In the general elections of 1977 that followed the Emergency, the Congress party for the first time failed to win even a single seat from Punjab. Singh’s tenure as chief minister ended on 30 April 1977 when Punjab was placed under President's rule. In the elections to the state Assembly held in June 1977, the Shiromani Akali Dal was elected to office winning 58 out of 104 seats in the Legislative Assembly.
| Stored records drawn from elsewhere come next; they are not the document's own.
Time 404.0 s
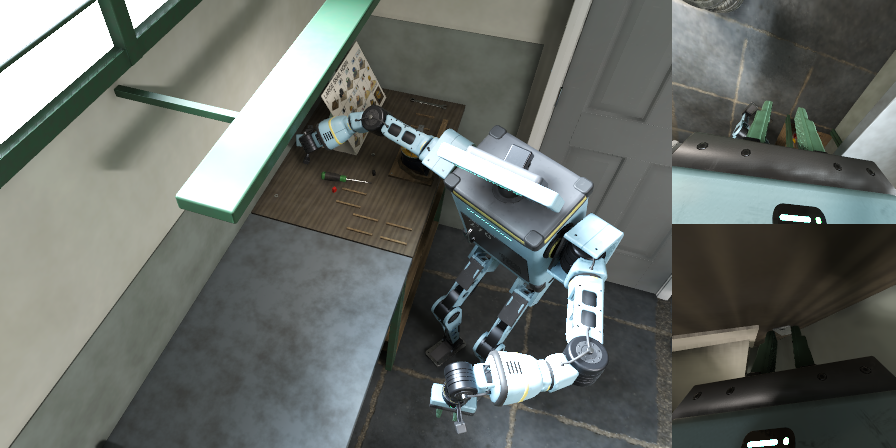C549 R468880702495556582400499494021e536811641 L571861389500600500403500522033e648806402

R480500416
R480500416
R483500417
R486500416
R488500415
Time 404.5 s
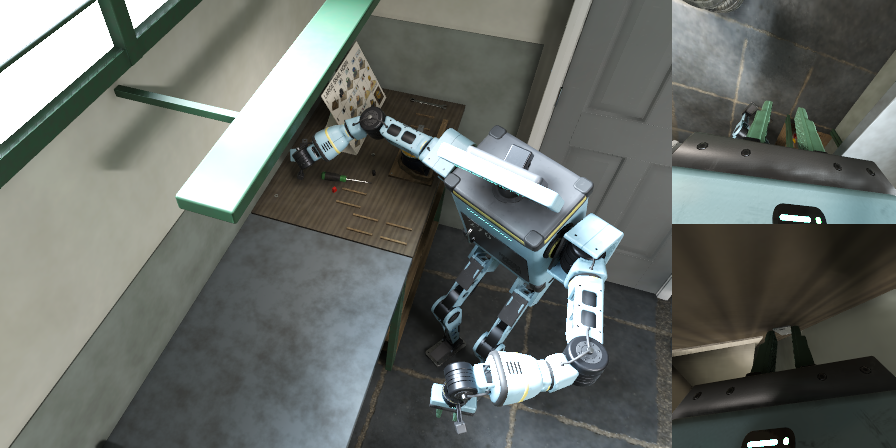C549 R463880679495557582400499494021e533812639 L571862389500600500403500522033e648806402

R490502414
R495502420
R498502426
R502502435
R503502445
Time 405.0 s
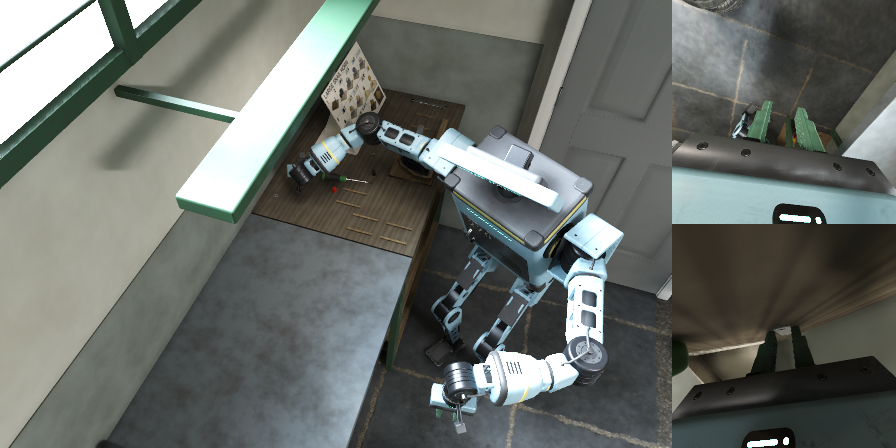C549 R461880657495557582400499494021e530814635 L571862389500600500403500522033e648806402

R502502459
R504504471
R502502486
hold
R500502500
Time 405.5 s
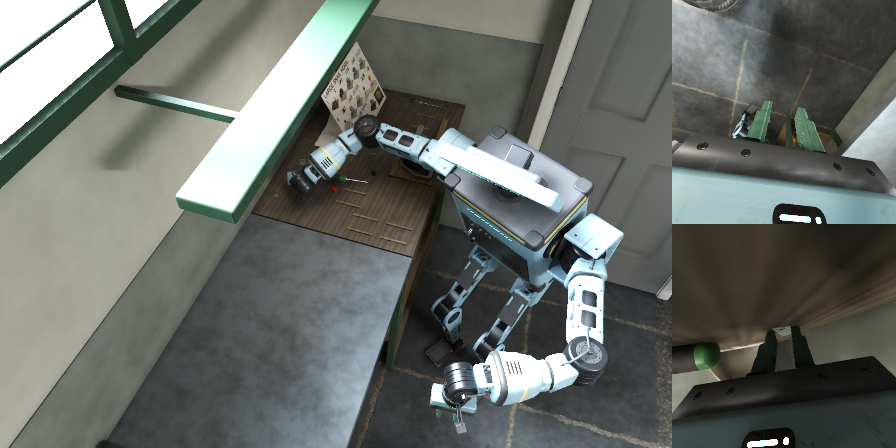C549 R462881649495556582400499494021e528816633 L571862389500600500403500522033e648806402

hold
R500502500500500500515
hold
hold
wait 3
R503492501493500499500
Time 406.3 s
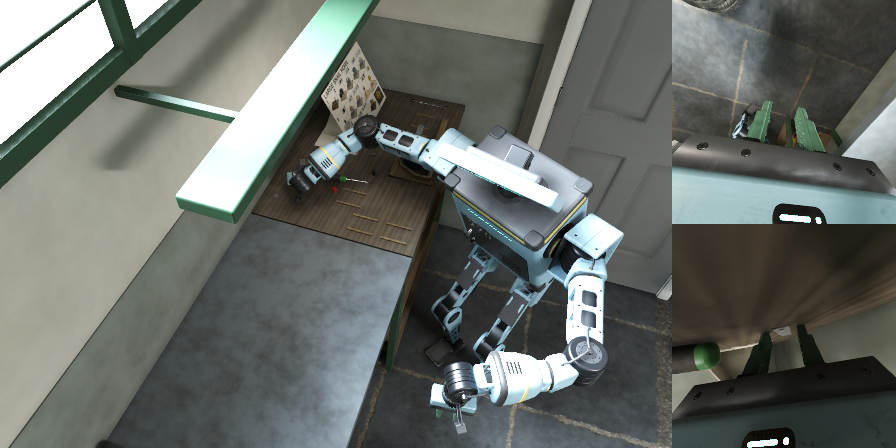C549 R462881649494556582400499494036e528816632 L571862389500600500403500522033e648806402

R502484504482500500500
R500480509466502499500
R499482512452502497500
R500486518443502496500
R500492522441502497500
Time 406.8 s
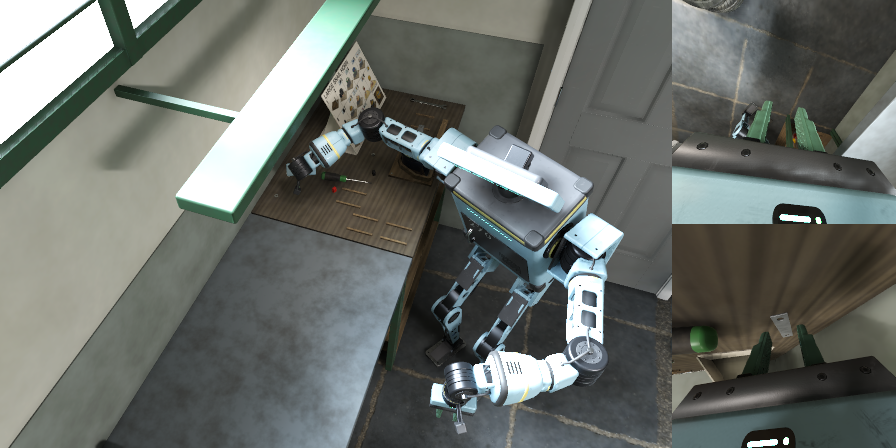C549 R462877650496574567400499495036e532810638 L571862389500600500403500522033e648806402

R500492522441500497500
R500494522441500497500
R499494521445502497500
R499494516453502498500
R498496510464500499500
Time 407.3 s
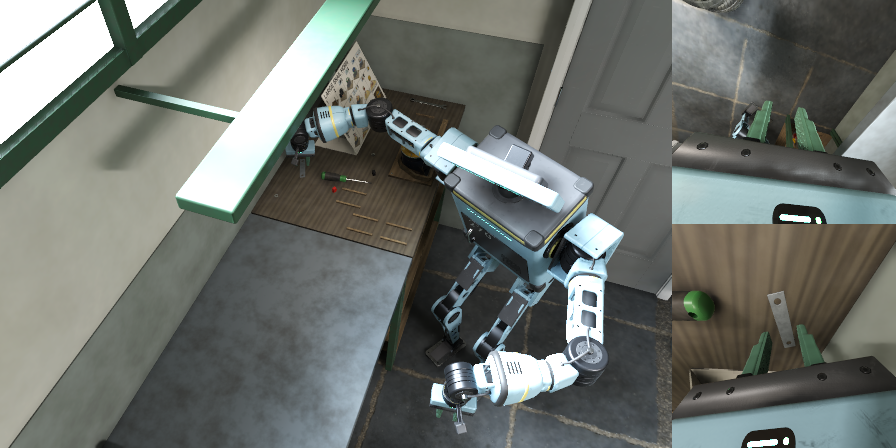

The defeat of the Congress party in the elections of 1977 led Sanjay Gandhi and Singh to look for a Sikh leader who would weaken the Akali Dal by espousing a strident stand on matters of Sikh faith thus undercutting the Akalis. The tactic was inspired partly by Partap Singh Kairon who, as chief minister, had propped up Fateh Singh as a counter to the Akali leader Tara Singh during the 1960s. Their choice was Jarnail Singh Bhindranwale who was then a little known Sikh preacher but would go on to be a Frankenstein's monster for his patrons. Bhindranwale came to limelight in 1978 when a clash between his followers and Nirankari Sikhs led to the death of a dozen people. The Congress party lionised Bhindranwale and helped him establish the Dal Khalsa party. In the general elections of 1980, Bhindranwale even campaigned for Congress candidates.